Sub-Cycle 1B — Benchmark Design (Isolation + Stratification)
Design
Since our ultimate goal is to build a predictive model for plastic-degrading enzymes, the first step must be to fix an independent test set from the very beginning. This is a necessary step for engineering-grade projects, ensuring that evaluation metrics remain objective and not artificially inflated by models indirectly "seeing" similar data during training. Once the test set is fixed, the next challenge is how to split it more meaningfully: a purely random hold-out cannot capture the true biological challenge of enzyme prediction. To address this, we proposed using sequence similarity as the guiding metric, since similarity reflects evolutionary and functional relationships between enzymes. This allows the test set to represent real biological diversity and stratified difficulty levels, rather than being just a leftover subset.
Build
Following the design principle, we developed an algorithmic pipeline for test set stratification based on sequence similarity. For each candidate enzyme, we computed its nearest sequence identity to the training set using global alignment. This ensured that classification into difficulty tiers reflected the hardest comparison it would face in practice. Using iterative calibration, we finalized two thresholds—0.9 and 0.7—which divided the benchmark into three levels:
- Easy: identity ≥ 0.9 (high similarity to training sequences)
- Medium: 0.7 ≤ identity < 0.9 (moderate similarity)
- Hard: identity < 0.7 (low similarity, distant from training data)

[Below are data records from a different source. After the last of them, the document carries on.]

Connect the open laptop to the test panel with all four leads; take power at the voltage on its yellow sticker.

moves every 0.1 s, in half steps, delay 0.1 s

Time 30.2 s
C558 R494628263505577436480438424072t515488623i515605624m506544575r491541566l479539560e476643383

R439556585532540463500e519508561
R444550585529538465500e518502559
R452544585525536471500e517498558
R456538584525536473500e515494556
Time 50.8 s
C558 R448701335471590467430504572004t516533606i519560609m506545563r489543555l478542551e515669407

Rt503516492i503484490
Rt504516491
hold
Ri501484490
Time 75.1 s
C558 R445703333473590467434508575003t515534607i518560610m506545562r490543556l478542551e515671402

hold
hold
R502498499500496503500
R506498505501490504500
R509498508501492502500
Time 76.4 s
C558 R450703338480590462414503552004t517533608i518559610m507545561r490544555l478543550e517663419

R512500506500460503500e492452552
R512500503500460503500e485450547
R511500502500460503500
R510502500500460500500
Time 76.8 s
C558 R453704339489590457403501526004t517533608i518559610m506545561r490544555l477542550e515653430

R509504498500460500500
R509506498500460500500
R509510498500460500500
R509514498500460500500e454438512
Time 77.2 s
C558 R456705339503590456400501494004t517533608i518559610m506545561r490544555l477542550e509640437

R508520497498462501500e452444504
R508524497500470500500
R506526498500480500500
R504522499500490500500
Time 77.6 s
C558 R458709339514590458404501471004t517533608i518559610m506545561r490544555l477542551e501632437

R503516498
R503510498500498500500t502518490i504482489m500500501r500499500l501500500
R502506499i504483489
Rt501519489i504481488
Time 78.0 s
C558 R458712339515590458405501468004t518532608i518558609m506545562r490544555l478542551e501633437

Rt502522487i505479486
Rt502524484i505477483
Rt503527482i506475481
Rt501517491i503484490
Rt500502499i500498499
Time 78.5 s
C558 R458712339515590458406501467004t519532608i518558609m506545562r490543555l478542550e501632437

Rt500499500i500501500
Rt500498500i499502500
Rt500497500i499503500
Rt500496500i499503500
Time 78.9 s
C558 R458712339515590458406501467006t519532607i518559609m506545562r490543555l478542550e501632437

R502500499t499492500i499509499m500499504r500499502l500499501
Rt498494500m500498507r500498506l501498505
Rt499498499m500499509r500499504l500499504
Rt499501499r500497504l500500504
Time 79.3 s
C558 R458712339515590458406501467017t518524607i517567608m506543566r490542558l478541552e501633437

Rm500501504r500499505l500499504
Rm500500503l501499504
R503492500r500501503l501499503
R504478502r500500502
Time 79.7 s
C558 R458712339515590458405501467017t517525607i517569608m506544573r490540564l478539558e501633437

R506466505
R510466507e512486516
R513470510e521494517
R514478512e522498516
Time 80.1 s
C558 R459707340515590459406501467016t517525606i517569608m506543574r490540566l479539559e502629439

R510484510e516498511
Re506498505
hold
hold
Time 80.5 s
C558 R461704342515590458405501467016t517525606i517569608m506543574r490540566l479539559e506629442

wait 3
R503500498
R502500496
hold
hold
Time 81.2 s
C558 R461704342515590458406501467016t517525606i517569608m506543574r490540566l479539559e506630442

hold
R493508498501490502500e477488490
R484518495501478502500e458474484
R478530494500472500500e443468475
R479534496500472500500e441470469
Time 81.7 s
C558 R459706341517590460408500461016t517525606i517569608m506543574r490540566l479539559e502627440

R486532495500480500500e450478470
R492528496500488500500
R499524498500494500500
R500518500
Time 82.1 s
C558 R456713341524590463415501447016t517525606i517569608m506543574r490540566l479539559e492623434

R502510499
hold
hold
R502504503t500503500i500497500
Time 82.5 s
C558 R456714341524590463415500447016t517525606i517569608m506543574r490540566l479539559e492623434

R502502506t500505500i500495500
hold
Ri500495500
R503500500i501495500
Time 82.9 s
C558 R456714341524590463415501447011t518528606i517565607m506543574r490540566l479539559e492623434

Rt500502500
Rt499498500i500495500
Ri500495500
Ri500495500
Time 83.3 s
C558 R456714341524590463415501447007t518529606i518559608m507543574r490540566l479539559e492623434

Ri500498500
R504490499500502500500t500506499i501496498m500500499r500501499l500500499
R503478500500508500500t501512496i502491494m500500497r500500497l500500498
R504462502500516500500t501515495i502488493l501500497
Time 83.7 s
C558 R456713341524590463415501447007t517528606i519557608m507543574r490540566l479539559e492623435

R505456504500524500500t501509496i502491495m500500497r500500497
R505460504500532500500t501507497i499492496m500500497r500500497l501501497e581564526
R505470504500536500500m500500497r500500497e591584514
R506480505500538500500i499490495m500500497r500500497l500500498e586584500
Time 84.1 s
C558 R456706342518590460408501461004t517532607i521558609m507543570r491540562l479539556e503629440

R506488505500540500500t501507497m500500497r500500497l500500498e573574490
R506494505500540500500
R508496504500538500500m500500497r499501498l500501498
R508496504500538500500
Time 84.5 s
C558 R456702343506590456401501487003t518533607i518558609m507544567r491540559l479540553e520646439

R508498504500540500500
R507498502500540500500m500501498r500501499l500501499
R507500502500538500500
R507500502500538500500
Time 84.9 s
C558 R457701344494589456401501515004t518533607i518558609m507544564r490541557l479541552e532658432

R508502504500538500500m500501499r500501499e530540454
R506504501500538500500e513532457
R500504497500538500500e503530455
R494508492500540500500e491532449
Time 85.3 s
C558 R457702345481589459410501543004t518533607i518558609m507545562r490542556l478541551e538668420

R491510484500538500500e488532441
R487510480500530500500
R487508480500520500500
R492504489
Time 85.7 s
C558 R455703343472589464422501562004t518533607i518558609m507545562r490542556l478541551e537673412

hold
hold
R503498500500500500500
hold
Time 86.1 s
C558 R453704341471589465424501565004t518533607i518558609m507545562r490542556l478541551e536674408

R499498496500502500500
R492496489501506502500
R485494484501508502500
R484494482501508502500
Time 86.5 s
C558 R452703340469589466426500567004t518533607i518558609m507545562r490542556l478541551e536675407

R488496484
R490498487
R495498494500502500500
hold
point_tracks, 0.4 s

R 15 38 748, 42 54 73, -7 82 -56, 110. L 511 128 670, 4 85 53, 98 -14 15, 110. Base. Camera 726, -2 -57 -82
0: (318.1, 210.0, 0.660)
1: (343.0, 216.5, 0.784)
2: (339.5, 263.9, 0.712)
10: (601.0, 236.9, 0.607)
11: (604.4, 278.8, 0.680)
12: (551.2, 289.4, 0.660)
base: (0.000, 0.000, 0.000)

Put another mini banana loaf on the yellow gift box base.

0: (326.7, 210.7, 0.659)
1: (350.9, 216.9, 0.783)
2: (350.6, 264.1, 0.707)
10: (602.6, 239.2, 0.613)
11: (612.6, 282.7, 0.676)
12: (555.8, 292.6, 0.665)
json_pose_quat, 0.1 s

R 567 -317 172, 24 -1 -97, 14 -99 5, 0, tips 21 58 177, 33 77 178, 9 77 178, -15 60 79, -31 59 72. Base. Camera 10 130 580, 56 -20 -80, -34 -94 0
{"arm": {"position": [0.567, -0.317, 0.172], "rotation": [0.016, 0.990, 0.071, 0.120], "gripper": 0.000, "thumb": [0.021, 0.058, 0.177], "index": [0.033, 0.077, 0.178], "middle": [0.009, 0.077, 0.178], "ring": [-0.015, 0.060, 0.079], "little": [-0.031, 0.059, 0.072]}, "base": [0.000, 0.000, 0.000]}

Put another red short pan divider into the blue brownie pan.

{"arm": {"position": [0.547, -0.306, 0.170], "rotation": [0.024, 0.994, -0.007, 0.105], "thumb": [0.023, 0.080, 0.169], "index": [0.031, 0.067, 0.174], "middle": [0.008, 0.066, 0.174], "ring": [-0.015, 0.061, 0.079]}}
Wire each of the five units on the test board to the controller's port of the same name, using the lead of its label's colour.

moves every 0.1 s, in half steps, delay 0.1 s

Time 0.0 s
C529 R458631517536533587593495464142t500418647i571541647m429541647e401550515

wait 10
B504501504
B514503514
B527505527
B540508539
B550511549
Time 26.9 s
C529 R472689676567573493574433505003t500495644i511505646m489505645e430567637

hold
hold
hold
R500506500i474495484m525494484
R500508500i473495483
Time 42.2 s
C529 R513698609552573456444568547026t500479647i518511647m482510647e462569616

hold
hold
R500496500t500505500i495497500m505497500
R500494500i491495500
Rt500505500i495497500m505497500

In addition, the algorithm included balancing constraints, ensuring that the number of samples across the three tiers was as even as possible. The entire process was automated and reproducible, generating stratified FASTA files and metadata tables for downstream modeling.
Test
After constructing the benchmark, we carried out additional validation to ensure its correctness. Using independent scripts, we confirmed that no duplicate entries existed between training and test sets, eliminating any risk of data leakage. We also re-calculated the sequence similarity values to cross-check the automated pipeline, ensuring that each sample was assigned to the correct difficulty tier. Finally, analysis of the distribution across tiers showed that the benchmark achieved a nearly balanced ratio (~1:1:1) among easy, medium, and hard levels. Together, these results indicate that the benchmark not only preserves biological meaning but also provides strong evaluation capacity, capable of reliably distinguishing true performance differences between models.
Learn
From this sub-cycle, we learned that designing a benchmark is not just about splitting data into training and test sets, but about embedding biological logic into evaluation. By using sequence similarity as the splitting criterion, we ensured that the test set represents realistic levels of biological diversity. The near-balanced distribution across easy, medium, and hard tiers confirmed the robustness of our pipeline. Importantly, this setup enables tier-specific evaluation: by separately analyzing performance on each difficulty level, we can better judge a model's generalization ability and its biological interpretability, rather than relying on a single aggregated score.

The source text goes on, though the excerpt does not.